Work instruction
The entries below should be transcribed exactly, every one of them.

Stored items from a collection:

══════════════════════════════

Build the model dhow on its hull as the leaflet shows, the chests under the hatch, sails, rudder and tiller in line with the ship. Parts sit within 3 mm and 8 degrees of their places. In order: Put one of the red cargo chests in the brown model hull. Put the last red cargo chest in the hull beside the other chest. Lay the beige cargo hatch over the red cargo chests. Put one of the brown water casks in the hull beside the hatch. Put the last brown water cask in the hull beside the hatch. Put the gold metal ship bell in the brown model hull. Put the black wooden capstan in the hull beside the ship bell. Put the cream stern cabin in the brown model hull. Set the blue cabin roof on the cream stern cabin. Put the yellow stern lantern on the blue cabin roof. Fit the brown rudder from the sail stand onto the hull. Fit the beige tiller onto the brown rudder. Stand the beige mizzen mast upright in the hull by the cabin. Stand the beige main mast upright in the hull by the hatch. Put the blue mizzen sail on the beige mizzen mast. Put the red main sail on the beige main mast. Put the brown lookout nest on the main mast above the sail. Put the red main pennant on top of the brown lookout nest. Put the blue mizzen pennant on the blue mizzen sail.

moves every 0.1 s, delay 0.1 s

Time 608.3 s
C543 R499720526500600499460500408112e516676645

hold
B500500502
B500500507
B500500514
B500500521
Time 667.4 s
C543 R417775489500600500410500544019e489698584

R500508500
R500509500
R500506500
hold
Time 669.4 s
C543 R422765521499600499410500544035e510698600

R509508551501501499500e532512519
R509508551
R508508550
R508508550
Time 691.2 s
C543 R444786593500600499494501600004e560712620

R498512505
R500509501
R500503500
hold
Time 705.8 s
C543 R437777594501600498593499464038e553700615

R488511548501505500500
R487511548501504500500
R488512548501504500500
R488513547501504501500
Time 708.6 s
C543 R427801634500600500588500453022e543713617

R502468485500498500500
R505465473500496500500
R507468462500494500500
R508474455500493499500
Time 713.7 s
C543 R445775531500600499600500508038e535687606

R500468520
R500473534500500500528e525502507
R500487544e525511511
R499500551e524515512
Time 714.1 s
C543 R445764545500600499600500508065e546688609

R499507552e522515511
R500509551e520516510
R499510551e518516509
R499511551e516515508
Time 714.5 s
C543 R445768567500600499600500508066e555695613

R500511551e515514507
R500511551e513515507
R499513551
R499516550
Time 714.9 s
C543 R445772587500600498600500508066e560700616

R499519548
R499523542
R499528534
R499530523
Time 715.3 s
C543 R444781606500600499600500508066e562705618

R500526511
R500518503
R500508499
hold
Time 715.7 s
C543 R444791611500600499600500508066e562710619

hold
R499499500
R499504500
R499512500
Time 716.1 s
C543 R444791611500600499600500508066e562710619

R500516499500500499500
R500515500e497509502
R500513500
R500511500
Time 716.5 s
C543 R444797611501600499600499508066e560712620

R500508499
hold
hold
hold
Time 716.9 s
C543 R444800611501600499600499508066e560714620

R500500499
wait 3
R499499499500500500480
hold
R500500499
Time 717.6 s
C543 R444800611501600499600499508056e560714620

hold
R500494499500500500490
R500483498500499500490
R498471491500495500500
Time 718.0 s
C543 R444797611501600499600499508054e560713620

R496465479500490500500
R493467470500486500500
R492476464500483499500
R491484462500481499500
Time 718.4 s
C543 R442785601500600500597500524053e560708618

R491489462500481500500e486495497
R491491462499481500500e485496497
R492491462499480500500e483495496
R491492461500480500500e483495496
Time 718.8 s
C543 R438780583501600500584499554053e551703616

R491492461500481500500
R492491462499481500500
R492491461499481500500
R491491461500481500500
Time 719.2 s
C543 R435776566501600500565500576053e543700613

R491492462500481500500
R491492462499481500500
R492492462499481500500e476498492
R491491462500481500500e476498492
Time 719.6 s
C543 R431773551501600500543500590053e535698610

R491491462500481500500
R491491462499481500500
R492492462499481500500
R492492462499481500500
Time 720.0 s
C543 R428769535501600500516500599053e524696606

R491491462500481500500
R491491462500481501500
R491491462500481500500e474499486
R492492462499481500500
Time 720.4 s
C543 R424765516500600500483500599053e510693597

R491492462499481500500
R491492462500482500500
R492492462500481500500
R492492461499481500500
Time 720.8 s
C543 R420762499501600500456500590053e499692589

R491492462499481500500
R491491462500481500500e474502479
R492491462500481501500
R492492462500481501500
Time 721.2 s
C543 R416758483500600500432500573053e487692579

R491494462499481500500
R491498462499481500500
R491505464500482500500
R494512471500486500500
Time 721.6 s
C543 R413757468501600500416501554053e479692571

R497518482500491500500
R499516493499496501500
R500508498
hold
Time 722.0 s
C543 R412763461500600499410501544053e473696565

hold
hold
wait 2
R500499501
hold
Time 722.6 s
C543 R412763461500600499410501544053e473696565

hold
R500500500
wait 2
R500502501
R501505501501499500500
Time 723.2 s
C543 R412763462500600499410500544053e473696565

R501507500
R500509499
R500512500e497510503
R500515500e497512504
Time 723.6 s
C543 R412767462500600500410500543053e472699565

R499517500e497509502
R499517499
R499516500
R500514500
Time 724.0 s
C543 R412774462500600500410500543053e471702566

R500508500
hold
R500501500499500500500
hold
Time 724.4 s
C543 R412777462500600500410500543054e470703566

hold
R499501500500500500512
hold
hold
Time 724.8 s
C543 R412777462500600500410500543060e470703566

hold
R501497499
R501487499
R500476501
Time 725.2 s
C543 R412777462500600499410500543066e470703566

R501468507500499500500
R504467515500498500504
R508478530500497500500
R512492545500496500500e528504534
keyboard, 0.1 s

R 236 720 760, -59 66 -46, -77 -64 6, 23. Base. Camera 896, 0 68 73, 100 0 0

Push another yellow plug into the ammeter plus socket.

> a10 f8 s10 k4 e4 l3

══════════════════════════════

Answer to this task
Build the model dhow on its hull as the leaflet shows, the chests under the hatch, sails, rudder and tiller in line with the ship. Parts sit within 3 mm and 8 degrees of their places. In order: Put one of the red cargo chests in the brown model hull. Put the last red cargo chest in the hull beside the other chest. Lay the beige cargo hatch over the red cargo chests. Put one of the brown water casks in the hull beside the hatch. Put the last brown water cask in the hull beside the hatch. Put the gold metal ship bell in the brown model hull. Put the black wooden capstan in the hull beside the ship bell. Put the cream stern cabin in the brown model hull. Set the blue cabin roof on the cream stern cabin. Put the yellow stern lantern on the blue cabin roof. Fit the brown rudder from the sail stand onto the hull. Fit the beige tiller onto the brown rudder. Stand the beige mizzen mast upright in the hull by the cabin. Stand the beige main mast upright in the hull by the hatch. Put the blue mizzen sail on the beige mizzen mast. Put the red main sail on the beige main mast. Put the brown lookout nest on the main mast above the sail. Put the red main pennant on top of the brown lookout nest. Put the blue mizzen pennant on the blue mizzen sail.

moves every 0.1 s, delay 0.1 s

Time 608.3 s
C543 R499720526500600499460500408112e516676645

hold
B500500502
B500500507
B500500514
B500500521
Time 667.4 s
C543 R417775489500600500410500544019e489698584

R500508500
R500509500
R500506500
hold
Time 669.4 s
C543 R422765521499600499410500544035e510698600

R509508551501501499500e532512519
R509508551
R508508550
R508508550
Time 691.2 s
C543 R444786593500600499494501600004e560712620

R498512505
R500509501
R500503500
hold
Time 705.8 s
C543 R437777594501600498593499464038e553700615

R488511548501505500500
R487511548501504500500
R488512548501504500500
R488513547501504501500
Time 708.6 s
C543 R427801634500600500588500453022e543713617

R502468485500498500500
R505465473500496500500
R507468462500494500500
R508474455500493499500
Time 713.7 s
C543 R445775531500600499600500508038e535687606

R500468520
R500473534500500500528e525502507
R500487544e525511511
R499500551e524515512
Time 714.1 s
C543 R445764545500600499600500508065e546688609

R499507552e522515511
R500509551e520516510
R499510551e518516509
R499511551e516515508
Time 714.5 s
C543 R445768567500600499600500508066e555695613

R500511551e515514507
R500511551e513515507
R499513551
R499516550
Time 714.9 s
C543 R445772587500600498600500508066e560700616

R499519548
R499523542
R499528534
R499530523
Time 715.3 s
C543 R444781606500600499600500508066e562705618

R500526511
R500518503
R500508499
hold
Time 715.7 s
C543 R444791611500600499600500508066e562710619

hold
R499499500
R499504500
R499512500
Time 716.1 s
C543 R444791611500600499600500508066e562710619

R500516499500500499500
R500515500e497509502
R500513500
R500511500
Time 716.5 s
C543 R444797611501600499600499508066e560712620

R500508499
hold
hold
hold
Time 716.9 s
C543 R444800611501600499600499508066e560714620

R500500499
wait 3
R499499499500500500480
hold
R500500499
Time 717.6 s
C543 R444800611501600499600499508056e560714620

hold
R500494499500500500490
R500483498500499500490
R498471491500495500500
Time 718.0 s
C543 R444797611501600499600499508054e560713620

R496465479500490500500
R493467470500486500500
R492476464500483499500
R491484462500481499500
Time 718.4 s
C543 R442785601500600500597500524053e560708618

R491489462500481500500e486495497
R491491462499481500500e485496497
R492491462499480500500e483495496
R491492461500480500500e483495496
Time 718.8 s
C543 R438780583501600500584499554053e551703616

R491492461500481500500
R492491462499481500500
R492491461499481500500
R491491461500481500500
Time 719.2 s
C543 R435776566501600500565500576053e543700613

R491492462500481500500
R491492462499481500500
R492492462499481500500e476498492
R491491462500481500500e476498492
Time 719.6 s
C543 R431773551501600500543500590053e535698610

R491491462500481500500
R491491462499481500500
R492492462499481500500
R492492462499481500500
Time 720.0 s
C543 R428769535501600500516500599053e524696606

R491491462500481500500
R491491462500481501500
R491491462500481500500e474499486
R492492462499481500500
Time 720.4 s
C543 R424765516500600500483500599053e510693597

R491492462499481500500
R491492462500482500500
R492492462500481500500
R492492461499481500500
Time 720.8 s
C543 R420762499501600500456500590053e499692589

R491492462499481500500
R491491462500481500500e474502479
R492491462500481501500
R492492462500481501500
Time 721.2 s
C543 R416758483500600500432500573053e487692579

R491494462499481500500
R491498462499481500500
R491505464500482500500
R494512471500486500500
Time 721.6 s
C543 R413757468501600500416501554053e479692571

R497518482500491500500
R499516493499496501500
R500508498
hold
Time 722.0 s
C543 R412763461500600499410501544053e473696565

hold
hold
wait 2
R500499501
hold
Time 722.6 s
C543 R412763461500600499410501544053e473696565

hold
R500500500
wait 2
R500502501
R501505501501499500500
Time 723.2 s
C543 R412763462500600499410500544053e473696565

R501507500
R500509499
R500512500e497510503
R500515500e497512504
Time 723.6 s
C543 R412767462500600500410500543053e472699565

R499517500e497509502
R499517499
R499516500
R500514500
Time 724.0 s
C543 R412774462500600500410500543053e471702566

R500508500
hold
R500501500499500500500
hold
Time 724.4 s
C543 R412777462500600500410500543054e470703566

hold
R499501500500500500512
hold
hold
Time 724.8 s
C543 R412777462500600500410500543060e470703566

hold
R501497499
R501487499
R500476501
Time 725.2 s
C543 R412777462500600499410500543066e470703566

R501468507500499500500
R504467515500498500504
R508478530500497500500
R512492545500496500500e528504534
keyboard, 0.1 s

R 236 720 760, -59 66 -46, -77 -64 6, 23. Base. Camera 896, 0 68 73, 100 0 0

Push another yellow plug into the ammeter plus socket.

> a10 f8 s10 k4 e4 l3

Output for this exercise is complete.